The attorney general has been accused of mounting ‘a general attack upon the use of juries’ as she asked the Court of Appeal to give guidance following the acquittal of the so-called Colston Four.

Four people were charged with criminal damage after the statue of slave trader Edward Colston in Bristol was pulled down in 2020. They were all found not guilty by a jury in January, after which Suella Braverman referred the case to the Court of Appeal.

The verdicts cannot be reversed, but the attorney general has asked the court to rule that the question of whether convicting a defendant of criminal damage is a disproportionate interference with their human rights should not be left to a jury.

‘No balancing exercise is appropriate,’ Tom Little QC told the court today. ‘Damage to property is – like violence to the person – a simply unacceptable way to engage in political debate.’

He said that ‘the protection of property rights … is in the pursuit of a legitimate aim’ in relation to Articles 9, 10 and 11 of the European Convention on Human Rights. ‘Acts of criminal damage, whether it be that statue, whether it be other statues in many other towns or cities around the country, [they] cannot be pulled down and damaged in the way that this was in pursuit of or pursuant to the rights under Articles 9, 10 and 11,’ Little added.

He also said in written submissions: ‘Criminal damage is within the category of offences where any proportionality balance which may arise is struck by the terms of the offence-creating provision, without more ado.’

But lawyers for one of the Colston Four said the attorney general’s argument ‘extinguishes the role of the courts to review the convention compatibility of a criminal conviction that restricts expression in individual cases once the offence has been deemed to be intrinsically proportionate’.

Clare Montgomery QC argued in written submissions: ‘This is, at its core, fundamentally at odds with the constitutional shift brought about by the [Human Rights Act 1998] in the protection of rights of expression and assembly.’

She also said that juries – ‘by far the most reliable arbiter of society’s views on fairness and balance’ – are capable of making value judgments, giving the example of where they must decide whether a defendant has used reasonable force. ‘The fact that the jury may have to weigh competing values does not present particular difficulty,’ Montgomery said. ‘Juries are often asked to make judgments about balance in relation to moral as well as legal issues. Decisions about dishonesty, abuse of position, indecency, as well as reasonable excuse often involve difficult questions of judgment.’

She added: ‘The suggested difficulty of inconsistent or unreasoned decision making is no more than a general attack upon the use of juries rather than a reasoned basis for denying a jury trial to direct action protesters.’

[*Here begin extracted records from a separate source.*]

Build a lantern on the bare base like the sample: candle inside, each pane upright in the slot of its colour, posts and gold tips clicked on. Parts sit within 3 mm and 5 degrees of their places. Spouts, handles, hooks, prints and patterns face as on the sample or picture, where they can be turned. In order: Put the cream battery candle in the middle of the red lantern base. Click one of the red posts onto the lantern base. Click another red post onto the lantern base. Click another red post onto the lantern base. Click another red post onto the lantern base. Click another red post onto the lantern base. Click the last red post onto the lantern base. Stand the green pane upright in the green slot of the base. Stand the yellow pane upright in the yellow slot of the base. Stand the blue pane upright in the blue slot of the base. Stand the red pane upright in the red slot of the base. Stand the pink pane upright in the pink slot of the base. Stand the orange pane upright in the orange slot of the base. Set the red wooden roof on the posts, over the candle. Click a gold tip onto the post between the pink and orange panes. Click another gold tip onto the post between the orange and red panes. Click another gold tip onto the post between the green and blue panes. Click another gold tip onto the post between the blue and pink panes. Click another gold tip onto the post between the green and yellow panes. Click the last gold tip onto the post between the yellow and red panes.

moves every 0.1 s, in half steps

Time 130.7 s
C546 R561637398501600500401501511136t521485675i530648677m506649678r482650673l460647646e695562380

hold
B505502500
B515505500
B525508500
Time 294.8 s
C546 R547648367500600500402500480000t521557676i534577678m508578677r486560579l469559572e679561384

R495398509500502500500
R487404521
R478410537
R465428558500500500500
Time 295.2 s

Human rights group Liberty, which has intervened in the case, said that ‘it is incumbent on the court, as a public authority, to justify an interference with the right to protest’.

Jude Bunting QC argued: ‘The wider concerns expressed by the attorney general (about the potential for inconsistency, the lack of reasons given for jury verdicts, the difficulty for a defendant to challenge a jury verdict on irrationality grounds) are really concerns about the jury system as a whole. Those concerns are over-stated. The constitutional importance of the jury in finding facts ought not be under-stated.’

The hearing continues.

In a statement, the attorney general said: ‘Trial by jury is an important guardian of liberty and critical to that is the legal directions given to the jury. It is in the public interest to clarify the points of law raised in these cases for the future. This is a legal matter which is separate from the politics of the case involved.’